Still, murder or not, the method had got to receive meticulous attention. Dr. Bickleigh pondered over it closely. Certain broad rules were obvious: the deaths must appear either natural or accidental—anything but designed. Dr. Bickleigh had nothing but scorn for those murderers who despatch their victims in one of the obvious ways—riddled with bullets, sliced with a hatchet, or stuffed full of arsenic—and rely on bad detective work for their escape. His method was to be a great deal more subtle than that.
A great man is one who can not only seize his opportunities, but recognise them. Dr. Bickleigh knew that, and spent some time in looking for his own, turning over in the meantime, just as he had done before, a dozen different plans. When his opportunity—a case of virulent botulism in one of his own patients—did offer itself, Dr. Bickleigh recognised it at once, and paid a visit to the Merchester Public Library. Then he bought an incubator. He was no bacteriologist, but to make a culture of bacillus botulinus was simple. Dr. Bickleigh made one.
The more he tested this idea, the better he liked it. Chatford’s death would present every natural appearance; there was the case in Wyvern’s Cross to prove that contaminated food was circulating in the district; in matters of food-contamination neither Chatford nor Madeleine could be expected to be immune. No
suspicion of design could possibly arise. On the other hand, the method, though safe, was uncertain. It was impossible to ensure death. Still, the plan presented so many advantages that this one drawback could not outweigh them. And, if failure did follow, it was always possible to make a second attempt, when their powers of resistance would have been weakened by the first illness; and success then would be almost inevitable.
Dr. Bickleigh invented some legal business, and asked Chatford to tea in a few days’ time to discuss it.
To Dr. Bickleigh’s annoyance, Chatford proved difficult. He was not Dr. Bickleigh’s legal adviser, and, in the curt note which he sent in reply to the doctor’s friendly letter of invitation, he intimated quite plainly that he had no wish to become Dr. Bickleigh’s legal adviser. Dr. Bickleigh rang him up, and Chatford told him in dry tones that he was far too busy to go out to Wyvern’s Cross to tea, but that business (if Dr. Bickleigh persisted) could always be discussed in his office in Merchester. Dr. Bickleigh complained bitterly to Ivy of the way in which Chatford rejected his advances.
And then, suddenly and most unexpectedly, Chatford rang up to say in the most friendly way that he found he was going to be in the neighbourhood of Wyvern’s Cross two afternoons later, and would very much like to call in for a cup of tea if that would be convenient. Dr. Bickleigh, delighted, assured him that it would be quite convenient.
He was unable to ask Ivy whether it was she who had brought about this change of heart, for Ivy did not turn up at their rendezvous the next day. Instead, there was a note from her, addressed to the fictitious name in which Dr.

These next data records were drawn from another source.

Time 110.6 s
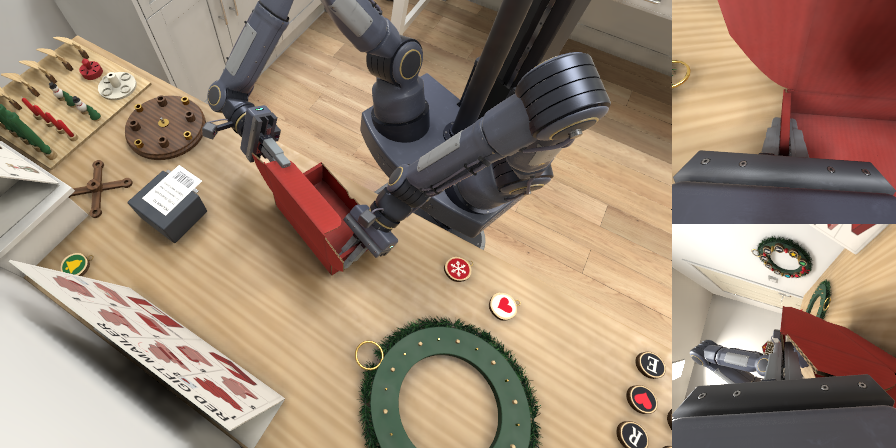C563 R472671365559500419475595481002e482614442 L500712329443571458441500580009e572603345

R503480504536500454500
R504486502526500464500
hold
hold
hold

Bickleigh had hired the room, to tell him that William had suddenly packed her off at about five minutes’ notice to Spain, her dear! He had a sister who had a husband who lived in Spain as the representative of a large British engineering firm, and, though Ivy had never met them, they had written out of the blue to ask her and Chatford, or her alone if Chatford could not come too, to go over and visit them at once in Barcelona; and William had insisted on her doing so—simply wouldn’t take no for an answer. It was the chance of a lifetime; it would be a great treat for her; she had not been looking too fit lately, and the change would be most beneficial; a hundred reasons. Teddy needn’t worry; it wasn’t because William suspected anything; that was quite certain, because he had never been nicer. And she would see him again in the autumn, and would miss him terribly, and love him always, and write to him every day, and he was to write to her just as often.